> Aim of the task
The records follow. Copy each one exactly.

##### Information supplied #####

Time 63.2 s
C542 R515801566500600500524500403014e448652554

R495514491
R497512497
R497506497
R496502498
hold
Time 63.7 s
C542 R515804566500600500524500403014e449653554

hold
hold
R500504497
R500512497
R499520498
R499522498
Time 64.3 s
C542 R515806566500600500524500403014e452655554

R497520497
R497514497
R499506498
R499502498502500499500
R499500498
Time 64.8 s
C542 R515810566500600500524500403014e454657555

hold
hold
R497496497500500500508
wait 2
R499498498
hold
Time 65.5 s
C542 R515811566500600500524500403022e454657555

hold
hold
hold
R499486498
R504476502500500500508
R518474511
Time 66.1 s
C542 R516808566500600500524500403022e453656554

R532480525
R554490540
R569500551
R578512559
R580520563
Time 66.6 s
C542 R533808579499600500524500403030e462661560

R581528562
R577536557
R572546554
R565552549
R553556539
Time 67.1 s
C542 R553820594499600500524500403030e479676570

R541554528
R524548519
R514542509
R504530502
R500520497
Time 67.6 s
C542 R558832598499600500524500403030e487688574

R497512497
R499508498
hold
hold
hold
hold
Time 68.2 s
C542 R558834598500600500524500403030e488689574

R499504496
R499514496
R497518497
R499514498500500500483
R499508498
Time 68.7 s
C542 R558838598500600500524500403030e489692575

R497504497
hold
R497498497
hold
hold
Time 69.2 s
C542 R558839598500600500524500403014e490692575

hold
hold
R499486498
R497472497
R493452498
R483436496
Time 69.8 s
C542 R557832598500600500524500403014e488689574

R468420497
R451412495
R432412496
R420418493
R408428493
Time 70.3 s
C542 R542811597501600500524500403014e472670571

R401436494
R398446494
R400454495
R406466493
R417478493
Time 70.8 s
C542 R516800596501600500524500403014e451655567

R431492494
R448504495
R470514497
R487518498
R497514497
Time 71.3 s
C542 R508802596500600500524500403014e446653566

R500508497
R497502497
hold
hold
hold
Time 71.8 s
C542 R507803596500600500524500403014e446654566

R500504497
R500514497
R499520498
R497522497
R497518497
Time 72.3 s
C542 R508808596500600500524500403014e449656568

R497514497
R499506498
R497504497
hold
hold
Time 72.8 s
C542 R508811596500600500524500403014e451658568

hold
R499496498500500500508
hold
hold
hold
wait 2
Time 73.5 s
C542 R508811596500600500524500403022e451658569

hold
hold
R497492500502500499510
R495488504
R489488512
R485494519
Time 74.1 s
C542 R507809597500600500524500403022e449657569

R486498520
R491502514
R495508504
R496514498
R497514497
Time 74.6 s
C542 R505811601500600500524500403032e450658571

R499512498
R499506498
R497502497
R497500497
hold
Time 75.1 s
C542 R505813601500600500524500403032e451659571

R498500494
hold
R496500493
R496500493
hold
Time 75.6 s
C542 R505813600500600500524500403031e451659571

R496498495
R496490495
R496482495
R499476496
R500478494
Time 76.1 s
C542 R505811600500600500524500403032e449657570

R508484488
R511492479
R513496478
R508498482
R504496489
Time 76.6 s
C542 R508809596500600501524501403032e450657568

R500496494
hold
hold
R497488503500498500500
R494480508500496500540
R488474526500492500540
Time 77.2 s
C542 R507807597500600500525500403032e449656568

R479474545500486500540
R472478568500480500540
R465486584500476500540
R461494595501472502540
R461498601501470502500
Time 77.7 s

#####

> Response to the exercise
Time 63.2 s
C542 R515801566500600500524500403014e448652554

R495514491
R497512497
R497506497
R496502498
hold
Time 63.7 s
C542 R515804566500600500524500403014e449653554

hold
hold
R500504497
R500512497
R499520498
R499522498
Time 64.3 s
C542 R515806566500600500524500403014e452655554

R497520497
R497514497
R499506498
R499502498502500499500
R499500498
Time 64.8 s
C542 R515810566500600500524500403014e454657555

hold
hold
R497496497500500500508
wait 2
R499498498
hold
Time 65.5 s
C542 R515811566500600500524500403022e454657555

hold
hold
hold
R499486498
R504476502500500500508
R518474511
Time 66.1 s
C542 R516808566500600500524500403022e453656554

R532480525
R554490540
R569500551
R578512559
R580520563
Time 66.6 s
C542 R533808579499600500524500403030e462661560

R581528562
R577536557
R572546554
R565552549
R553556539
Time 67.1 s
C542 R553820594499600500524500403030e479676570

R541554528
R524548519
R514542509
R504530502
R500520497
Time 67.6 s
C542 R558832598499600500524500403030e487688574

R497512497
R499508498
hold
hold
hold
hold
Time 68.2 s
C542 R558834598500600500524500403030e488689574

R499504496
R499514496
R497518497
R499514498500500500483
R499508498
Time 68.7 s
C542 R558838598500600500524500403030e489692575

R497504497
hold
R497498497
hold
hold
Time 69.2 s
C542 R558839598500600500524500403014e490692575

hold
hold
R499486498
R497472497
R493452498
R483436496
Time 69.8 s
C542 R557832598500600500524500403014e488689574

R468420497
R451412495
R432412496
R420418493
R408428493
Time 70.3 s
C542 R542811597501600500524500403014e472670571

R401436494
R398446494
R400454495
R406466493
R417478493
Time 70.8 s
C542 R516800596501600500524500403014e451655567

R431492494
R448504495
R470514497
R487518498
R497514497
Time 71.3 s
C542 R508802596500600500524500403014e446653566

R500508497
R497502497
hold
hold
hold
Time 71.8 s
C542 R507803596500600500524500403014e446654566

R500504497
R500514497
R499520498
R497522497
R497518497
Time 72.3 s
C542 R508808596500600500524500403014e449656568

R497514497
R499506498
R497504497
hold
hold
Time 72.8 s
C542 R508811596500600500524500403014e451658568

hold
R499496498500500500508
hold
hold
hold
wait 2
Time 73.5 s
C542 R508811596500600500524500403022e451658569

hold
hold
R497492500502500499510
R495488504
R489488512
R485494519
Time 74.1 s
C542 R507809597500600500524500403022e449657569

R486498520
R491502514
R495508504
R496514498
R497514497
Time 74.6 s
C542 R505811601500600500524500403032e450658571

R499512498
R499506498
R497502497
R497500497
hold
Time 75.1 s
C542 R505813601500600500524500403032e451659571

R498500494
hold
R496500493
R496500493
hold
Time 75.6 s
C542 R505813600500600500524500403031e451659571

R496498495
R496490495
R496482495
R499476496
R500478494
Time 76.1 s
C542 R505811600500600500524500403032e449657570

R508484488
R511492479
R513496478
R508498482
R504496489
Time 76.6 s
C542 R508809596500600501524501403032e450657568

R500496494
hold
hold
R497488503500498500500
R494480508500496500540
R488474526500492500540
Time 77.2 s
C542 R507807597500600500525500403032e449656568

R479474545500486500540
R472478568500480500540
R465486584500476500540
R461494595501472502540
R461498601501470502500
Time 77.7 s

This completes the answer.